How to Evaluate Any Company in this Niche (Checklist)

  • [ ] **Check growth signals:** Require ≥1 named foundation-model/hyperscaler design win with *deployed* MW or GPU counts in the last 180d — not "target" capacity (e.g. Groq Bell 7 MW live vs 500 MW target).
  • [ ] **Check comp data:** None of the 5 disclose comp — pull levels.fyi "ML Systems"/"Compiler Engineer" bands and benchmark offers against NVIDIA L5/L6 before negotiating.
  • [ ] **Check learning signals:** Count public MLIR/LLVM + ROCm/TT-Metalium commit and issue-close rates; demand a live multi-node profiler/debugger demo.
  • [ ] **Check stability signals:** Identify single-customer concentration (G42, HUMAIN/PIF ~$1.5B, OpenAI/Oracle warrant) and export-control/CFIUS exposure.
  • [ ] **Check switching cost:** Request a CUDA→target port case study with engineer-days and measured perf delta.
  • [ ] **Check culture signals:** Ask the compiler/ML-systems-to-pure-silicon req ratio and the vendor support SLA on hard kernel bugs.

Reverse-Hype Watch

  • **Targets sold as capacity:** Groq Bell 500 MW is a target (only ~7 MW live); Cerebras "tens of millions tok/s" is a funded build-out goal, not deployed.
  • **Single-customer revenue concentration:** Groq HUMAIN/PIF ~$1.5B; Cerebras G42; AMD OpenAI/Oracle 160M-share warrant.
  • **Scale/positioning unbacked by named customers:** Tenstorrent Galaxy scale-out and Rebellions up-market LLM REBEL show zero customer-win signals.
  • **Aspirational TAM as trajectory:** AMD FAD "35%+ growth" / "$1T TAM by 2030" is a management target, not booked revenue.
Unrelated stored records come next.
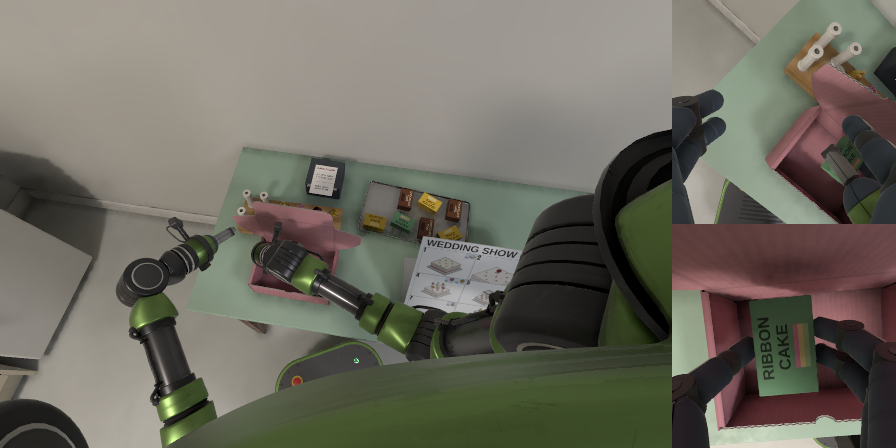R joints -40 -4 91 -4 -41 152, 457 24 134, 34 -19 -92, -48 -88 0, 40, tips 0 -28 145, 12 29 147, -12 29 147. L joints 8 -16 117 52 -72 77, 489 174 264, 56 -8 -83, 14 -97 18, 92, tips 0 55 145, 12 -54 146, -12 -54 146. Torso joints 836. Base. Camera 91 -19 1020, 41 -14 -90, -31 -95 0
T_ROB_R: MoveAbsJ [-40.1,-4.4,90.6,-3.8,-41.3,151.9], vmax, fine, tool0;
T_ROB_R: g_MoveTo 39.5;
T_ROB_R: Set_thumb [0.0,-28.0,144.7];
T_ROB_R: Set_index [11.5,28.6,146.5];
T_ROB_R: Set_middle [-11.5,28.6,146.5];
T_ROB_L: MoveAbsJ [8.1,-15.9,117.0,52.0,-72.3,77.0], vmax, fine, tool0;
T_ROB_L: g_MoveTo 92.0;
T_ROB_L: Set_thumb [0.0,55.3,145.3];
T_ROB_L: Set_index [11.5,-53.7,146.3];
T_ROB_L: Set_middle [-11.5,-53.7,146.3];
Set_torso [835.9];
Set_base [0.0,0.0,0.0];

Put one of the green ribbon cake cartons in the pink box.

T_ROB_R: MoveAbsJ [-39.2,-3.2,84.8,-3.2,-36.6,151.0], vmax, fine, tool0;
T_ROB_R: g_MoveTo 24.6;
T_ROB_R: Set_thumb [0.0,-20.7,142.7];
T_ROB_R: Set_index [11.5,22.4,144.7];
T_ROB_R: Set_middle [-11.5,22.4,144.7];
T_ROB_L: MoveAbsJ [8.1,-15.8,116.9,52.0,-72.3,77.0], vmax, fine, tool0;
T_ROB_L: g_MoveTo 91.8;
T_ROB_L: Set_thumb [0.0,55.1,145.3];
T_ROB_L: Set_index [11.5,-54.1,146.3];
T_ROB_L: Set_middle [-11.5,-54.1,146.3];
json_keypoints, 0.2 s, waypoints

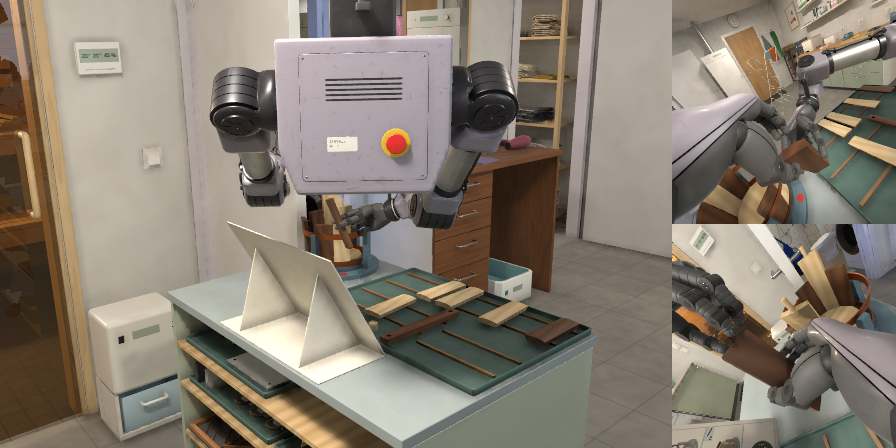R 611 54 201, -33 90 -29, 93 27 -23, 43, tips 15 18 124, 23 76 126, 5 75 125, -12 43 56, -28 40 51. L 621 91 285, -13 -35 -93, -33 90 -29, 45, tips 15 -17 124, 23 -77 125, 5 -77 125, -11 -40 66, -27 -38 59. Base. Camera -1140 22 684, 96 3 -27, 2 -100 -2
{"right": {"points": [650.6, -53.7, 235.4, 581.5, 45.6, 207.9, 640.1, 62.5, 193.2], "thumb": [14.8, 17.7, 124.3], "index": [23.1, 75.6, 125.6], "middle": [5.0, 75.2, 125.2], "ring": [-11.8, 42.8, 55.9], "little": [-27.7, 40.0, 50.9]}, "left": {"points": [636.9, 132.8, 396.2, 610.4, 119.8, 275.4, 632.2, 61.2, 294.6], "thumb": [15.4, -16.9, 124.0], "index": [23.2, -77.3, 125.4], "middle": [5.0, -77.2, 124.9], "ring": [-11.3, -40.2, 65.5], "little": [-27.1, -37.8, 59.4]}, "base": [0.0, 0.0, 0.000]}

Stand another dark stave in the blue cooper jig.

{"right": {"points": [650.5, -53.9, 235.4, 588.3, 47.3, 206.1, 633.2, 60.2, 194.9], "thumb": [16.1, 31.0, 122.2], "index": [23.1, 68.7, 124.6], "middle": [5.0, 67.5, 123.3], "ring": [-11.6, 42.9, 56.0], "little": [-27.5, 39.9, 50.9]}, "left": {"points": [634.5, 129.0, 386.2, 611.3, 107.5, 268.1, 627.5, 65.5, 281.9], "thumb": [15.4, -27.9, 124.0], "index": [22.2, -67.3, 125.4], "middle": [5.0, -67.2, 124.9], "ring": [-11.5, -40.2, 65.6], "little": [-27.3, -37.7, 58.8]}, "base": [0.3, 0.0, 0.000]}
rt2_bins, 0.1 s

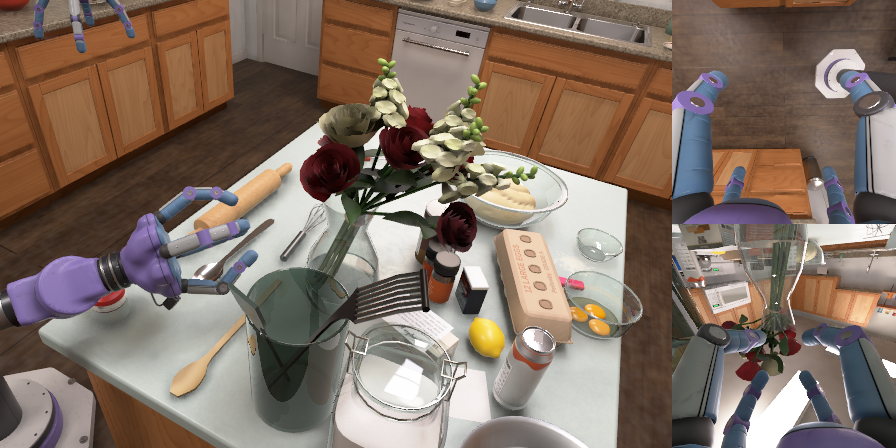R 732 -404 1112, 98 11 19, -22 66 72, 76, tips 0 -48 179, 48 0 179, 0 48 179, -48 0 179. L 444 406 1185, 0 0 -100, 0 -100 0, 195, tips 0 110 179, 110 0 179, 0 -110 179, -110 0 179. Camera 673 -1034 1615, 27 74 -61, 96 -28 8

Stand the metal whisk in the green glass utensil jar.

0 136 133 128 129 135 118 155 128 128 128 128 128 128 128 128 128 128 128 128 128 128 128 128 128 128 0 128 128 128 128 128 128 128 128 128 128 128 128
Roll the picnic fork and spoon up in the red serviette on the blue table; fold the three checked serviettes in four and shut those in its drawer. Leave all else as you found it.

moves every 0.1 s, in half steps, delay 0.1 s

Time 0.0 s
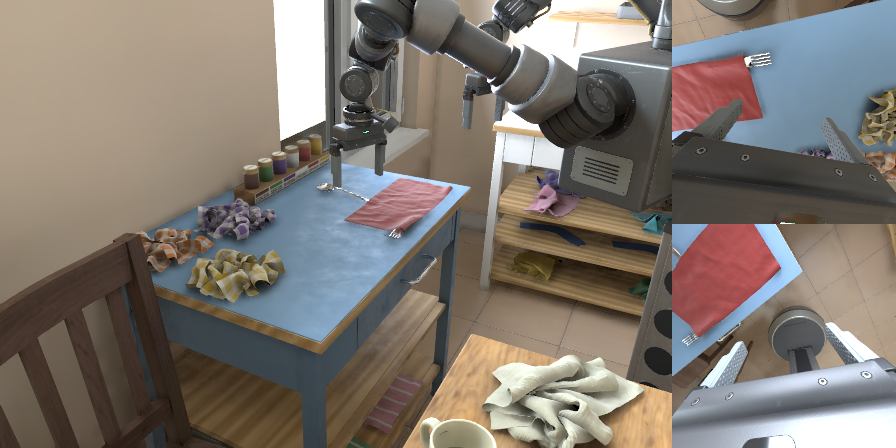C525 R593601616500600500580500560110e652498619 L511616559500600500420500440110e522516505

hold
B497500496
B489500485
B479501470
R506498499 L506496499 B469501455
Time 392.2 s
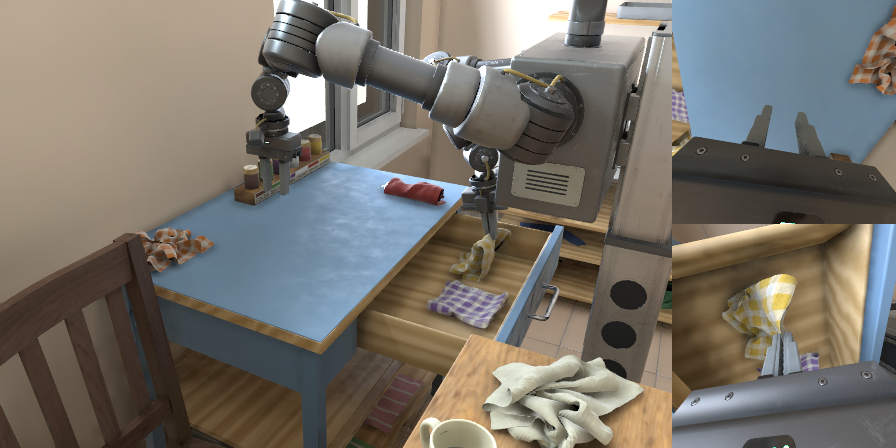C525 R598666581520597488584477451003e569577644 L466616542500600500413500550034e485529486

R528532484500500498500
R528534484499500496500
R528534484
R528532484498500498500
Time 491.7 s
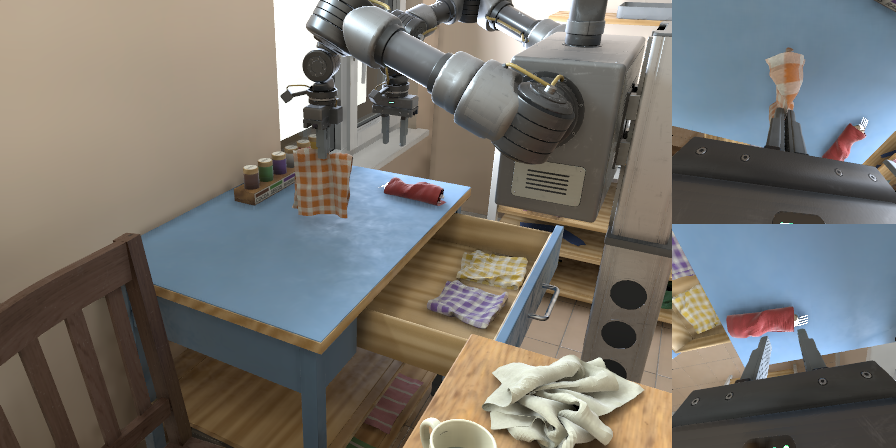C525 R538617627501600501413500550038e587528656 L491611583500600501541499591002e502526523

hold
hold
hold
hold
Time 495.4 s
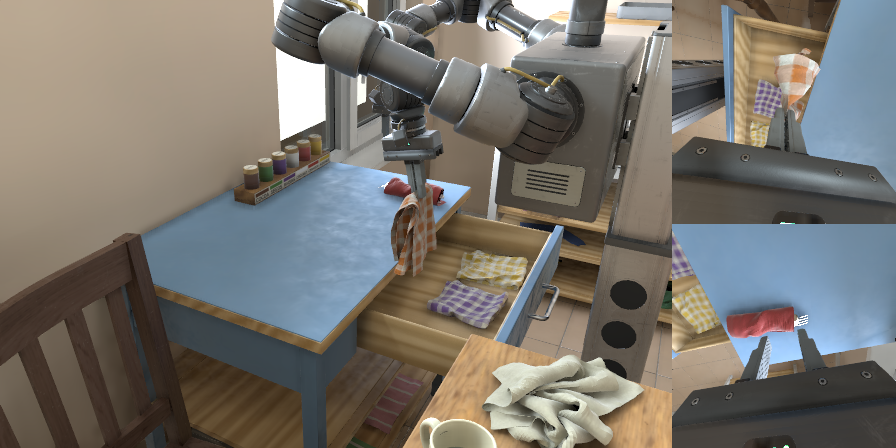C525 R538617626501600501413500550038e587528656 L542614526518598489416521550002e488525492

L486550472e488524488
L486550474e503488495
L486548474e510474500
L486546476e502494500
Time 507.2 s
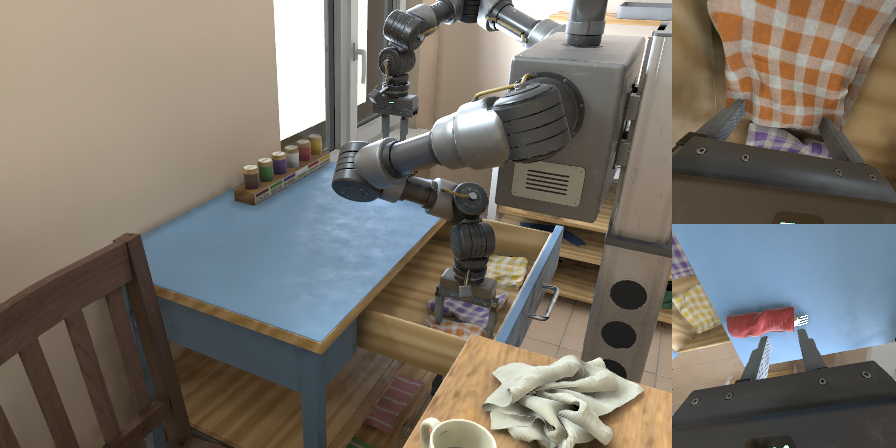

What's under-reported for this segment: every reasoning block says "no comp data," and not one quantifies ROCm/compiler parity, real inference cost-per-token, or vendor bug-response SLA. Hiring is ~100% RTL/physical-design — AMD explicitly zero compiler/ML-systems reqs *despite ROCm being the named watch-point*. The toolchain you'd actually live in is exactly the dimension least evidenced publicly; assume the software stack lags the silicon until proven otherwise.